Standing at the stove, Tess looked at her friend and shook her head. “Emma Hamilton, you amaze me sometimes. Lying to your mother and father! It’s a wonder you haven’t been sent off to boarding school long before this.”

Emma shifted in her chair, her plump little body stiff with determined defiance. “Are you going with me or not?” she demanded.

Tess retorted with a question of her own. “Don’t people take their clothes off in burlesque?”

“I don’t know,” Emma answered, with a converse sort of certainty, “but I surely intend to find out.”

“Your parents will be furious!”

Emma shrugged. “For an hour, a day, a week. But
I’ll remember seeing a show on a real riverboat all my life! No matter what they do to me, it’ll be worth it!”

The coffee came to a boil, and Tess reached for a potholder before grasping the handle, filling a cup for Emma and one for herself. In a way, she agreed with her friend—interesting experiences were rare enough in Simpkinsville, and something as wondrous as a professional burlesque show would probably be well worth the average punishment.

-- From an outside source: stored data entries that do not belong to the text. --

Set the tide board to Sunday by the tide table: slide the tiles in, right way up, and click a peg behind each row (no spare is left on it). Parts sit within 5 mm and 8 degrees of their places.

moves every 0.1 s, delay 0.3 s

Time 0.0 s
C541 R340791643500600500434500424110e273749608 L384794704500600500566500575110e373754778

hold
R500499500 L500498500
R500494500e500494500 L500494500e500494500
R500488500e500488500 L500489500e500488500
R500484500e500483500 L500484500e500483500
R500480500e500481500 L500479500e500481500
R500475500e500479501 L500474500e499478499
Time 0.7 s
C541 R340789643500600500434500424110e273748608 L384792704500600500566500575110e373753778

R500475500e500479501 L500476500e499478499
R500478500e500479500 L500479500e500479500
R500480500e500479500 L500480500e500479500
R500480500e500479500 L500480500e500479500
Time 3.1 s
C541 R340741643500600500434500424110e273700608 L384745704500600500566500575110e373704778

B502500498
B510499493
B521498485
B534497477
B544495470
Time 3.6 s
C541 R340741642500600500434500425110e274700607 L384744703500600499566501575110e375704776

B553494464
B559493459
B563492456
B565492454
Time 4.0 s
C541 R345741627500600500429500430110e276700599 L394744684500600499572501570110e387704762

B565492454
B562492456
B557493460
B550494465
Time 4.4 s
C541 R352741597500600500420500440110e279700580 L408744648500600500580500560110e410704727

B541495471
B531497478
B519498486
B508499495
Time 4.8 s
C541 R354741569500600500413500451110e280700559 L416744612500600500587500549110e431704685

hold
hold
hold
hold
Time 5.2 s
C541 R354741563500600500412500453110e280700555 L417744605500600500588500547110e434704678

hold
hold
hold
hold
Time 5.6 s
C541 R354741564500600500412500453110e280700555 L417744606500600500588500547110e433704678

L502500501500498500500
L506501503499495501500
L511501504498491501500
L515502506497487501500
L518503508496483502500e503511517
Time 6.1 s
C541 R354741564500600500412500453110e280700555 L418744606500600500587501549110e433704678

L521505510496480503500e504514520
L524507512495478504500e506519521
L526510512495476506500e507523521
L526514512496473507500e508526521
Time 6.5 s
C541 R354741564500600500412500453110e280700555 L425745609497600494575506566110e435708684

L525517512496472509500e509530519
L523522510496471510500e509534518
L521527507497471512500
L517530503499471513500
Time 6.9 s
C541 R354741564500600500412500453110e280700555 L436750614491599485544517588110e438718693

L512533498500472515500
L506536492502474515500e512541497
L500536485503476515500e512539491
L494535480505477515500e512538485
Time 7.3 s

“I told Mama I’d be spending the night here,” Emma imparted, as she was about to leave. “That’s all right, isn’t it?”

Tess nodded. Derora would not care, as long as she was up and about her chores first thing the next morning. Her only reservation was that Roderick might spend the night again and shatter the romantic fancies Emma was no doubt entertaining.

“I’ll bring my things over after supper, then,” Emma said, again speaking in a conspiratorial whisper. “The show begins at eight.”

“Eight,” confirmed Tess, hiding a smile. When the door closed behind her friend, she immediately plunged a hand into her pocket and drew out the photographs. Laying the one of Joel Shiloh on the table before her, she cupped her chin in her hands and tried to will herself into it. She would travel with him, as his wife, selling medicines from door to door, farm to farm, lumbercamp to lumbercamp. They would have a cabin for winter, a cabin with gingham curtains at the windows. And perhaps a plump baby would play on the hearth ….

“You’re as bad as Emma,” Tess scolded herself
aloud, putting the photograph back into her pocket and standing up. Full of silly dreams, that’s what she was. And the reality was that Joel Shiloh would go away and she would stay here, dusting and cooking and changing bed linens. Occasionally she would hear a lecture. She would take her photographs and ride her bicycle—dear Lord, she would go mad if she couldn’t do those things—and eventually she would be married, probably to an ordinary, hardworking man like Mr. Wilcox, the boarder who worked in the sawmill.